Андрей Ерпылев - Имперский рубеж
– Мне сказали, что у вас сотрясение мозга.
– Они скажут… Слушай! – оживился принц. – А у тебя нет… ну, это… – Он выразительно шевельнул пальцами левой руки – правая, вместе с частью груди была закована в гипс. – У Еланцева всегда было…
– Нет, – отрицательно покачал головой Бежецкий. – Да и нельзя вам, ваше королевское высочество. Врачи запрещают.
– Знаю… Из твоих рук и яд бы выпил… Да, думаю, – больной саркастически улыбнулся одним углом рта, – мне и нальют скоро… Было бы дело лет пятьдесят назад… давно бы налили… Кому нужен претендент на престол?
– Не говорите так.
– Что «не говорите»… Я-то знаю… У Махмуда, говорят, от сучки его парижской… ублюдок есть… Притащит сюда, сделает принцем, а меня… Дурак я был: надо было слушать дядюшку… Женился бы, родил ему внука… Куда бы он делся? И был бы я на коне, а не Махмуд. А теперь… Слушай! Может, мне… в Россию? Как думаешь: признает меня ваш царь? Говорят, таких, как я, признают, князьями делают… Все не как здесь – отравы ждать… Поговори там со своими…
– Вряд ли смогу, – честно признался Саша. – Кто я такой? Такие дела без меня решаются.
– Ты честный… прямой… – прикрыл глаза темными набрякшими веками Ибрагим-Хан: лоб его покрылся испариной, на запавшем виске отчаянно пульсировала жилка. – Жаль, я тебя… не уговорил… Даже орден не дал, думал, успею…
– Да не надо мне никакого ордена!
– Надо… ты мне жизнь спас… А я…
– Да прекратите вы! – рассердился молодой человек. – Неужели я это ради выгоды делал?
– Принести орден… – не слушал его принц, горячечно бормоча себе под нос. – Саблю с бриллиантами… земли… титул…
– Принц! – позвал его Александр и понял, что тот бредит. – Я сейчас врача позову.
– Жену из знатной семьи… и саблю с бриллиантами… орден… – продолжал бормотать Ибрагим-Хан.
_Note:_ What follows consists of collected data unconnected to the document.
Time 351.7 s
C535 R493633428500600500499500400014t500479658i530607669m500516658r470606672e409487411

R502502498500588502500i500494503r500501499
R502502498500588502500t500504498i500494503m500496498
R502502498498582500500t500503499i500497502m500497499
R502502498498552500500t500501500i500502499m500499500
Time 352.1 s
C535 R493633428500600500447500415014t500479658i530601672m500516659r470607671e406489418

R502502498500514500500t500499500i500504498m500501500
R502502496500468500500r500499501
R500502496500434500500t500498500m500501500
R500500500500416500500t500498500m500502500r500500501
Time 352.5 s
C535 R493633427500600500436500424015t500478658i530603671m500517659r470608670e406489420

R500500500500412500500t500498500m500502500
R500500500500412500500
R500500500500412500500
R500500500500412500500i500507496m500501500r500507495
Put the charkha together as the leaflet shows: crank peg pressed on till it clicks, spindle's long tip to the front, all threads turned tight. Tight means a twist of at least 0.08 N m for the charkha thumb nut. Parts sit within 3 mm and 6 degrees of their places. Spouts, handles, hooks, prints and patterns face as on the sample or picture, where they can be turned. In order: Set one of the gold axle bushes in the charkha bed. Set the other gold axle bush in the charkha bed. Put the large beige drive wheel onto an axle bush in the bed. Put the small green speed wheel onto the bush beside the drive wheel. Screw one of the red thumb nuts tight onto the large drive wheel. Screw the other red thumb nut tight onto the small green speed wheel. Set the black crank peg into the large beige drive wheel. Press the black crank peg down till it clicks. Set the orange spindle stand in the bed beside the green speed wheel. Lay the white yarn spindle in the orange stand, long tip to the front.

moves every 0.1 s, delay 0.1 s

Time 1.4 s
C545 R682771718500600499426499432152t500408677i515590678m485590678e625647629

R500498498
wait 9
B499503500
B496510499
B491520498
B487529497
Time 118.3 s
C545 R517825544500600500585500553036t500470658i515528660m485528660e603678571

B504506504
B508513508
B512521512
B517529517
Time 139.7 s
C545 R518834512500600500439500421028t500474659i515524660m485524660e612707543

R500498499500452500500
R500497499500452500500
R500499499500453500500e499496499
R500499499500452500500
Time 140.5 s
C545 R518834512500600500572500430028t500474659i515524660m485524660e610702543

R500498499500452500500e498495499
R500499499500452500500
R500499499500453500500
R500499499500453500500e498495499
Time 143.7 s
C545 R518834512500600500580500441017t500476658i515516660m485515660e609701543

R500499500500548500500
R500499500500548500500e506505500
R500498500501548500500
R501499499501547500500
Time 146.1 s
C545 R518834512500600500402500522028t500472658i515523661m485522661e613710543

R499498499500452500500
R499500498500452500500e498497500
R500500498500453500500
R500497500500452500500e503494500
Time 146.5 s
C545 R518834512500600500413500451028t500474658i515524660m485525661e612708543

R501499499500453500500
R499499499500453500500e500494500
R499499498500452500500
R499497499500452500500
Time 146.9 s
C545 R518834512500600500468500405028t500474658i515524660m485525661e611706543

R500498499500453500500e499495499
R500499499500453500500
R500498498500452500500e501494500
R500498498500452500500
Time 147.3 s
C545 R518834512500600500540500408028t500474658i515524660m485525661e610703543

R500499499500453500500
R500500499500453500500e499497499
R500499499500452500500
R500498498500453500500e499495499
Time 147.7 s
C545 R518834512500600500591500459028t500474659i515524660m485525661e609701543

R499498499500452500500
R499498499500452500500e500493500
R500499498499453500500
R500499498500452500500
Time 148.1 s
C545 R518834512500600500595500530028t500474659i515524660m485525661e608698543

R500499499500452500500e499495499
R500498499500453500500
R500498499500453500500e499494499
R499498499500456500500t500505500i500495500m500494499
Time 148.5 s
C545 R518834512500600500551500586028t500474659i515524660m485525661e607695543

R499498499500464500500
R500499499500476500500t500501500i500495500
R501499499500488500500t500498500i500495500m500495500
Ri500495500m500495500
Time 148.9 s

Саша укрыл его до горла одеялом, поднялся и, стараясь не греметь подошвами, вышел.
– Ну, что там? – накинулся на него коршуном придворный. – Что он говорил?
– Он бредит, – пожал плечами поручик. – Позовите врача. И покажите, как выйти отсюда…
9
Во дворец Ибрагим-Хана Сашу привезли на сверкающем авто принца, а уходил он пешком. Никто не предложил подвезти до дома приятеля опального властелина, а напомнить самому не позволяла гордость.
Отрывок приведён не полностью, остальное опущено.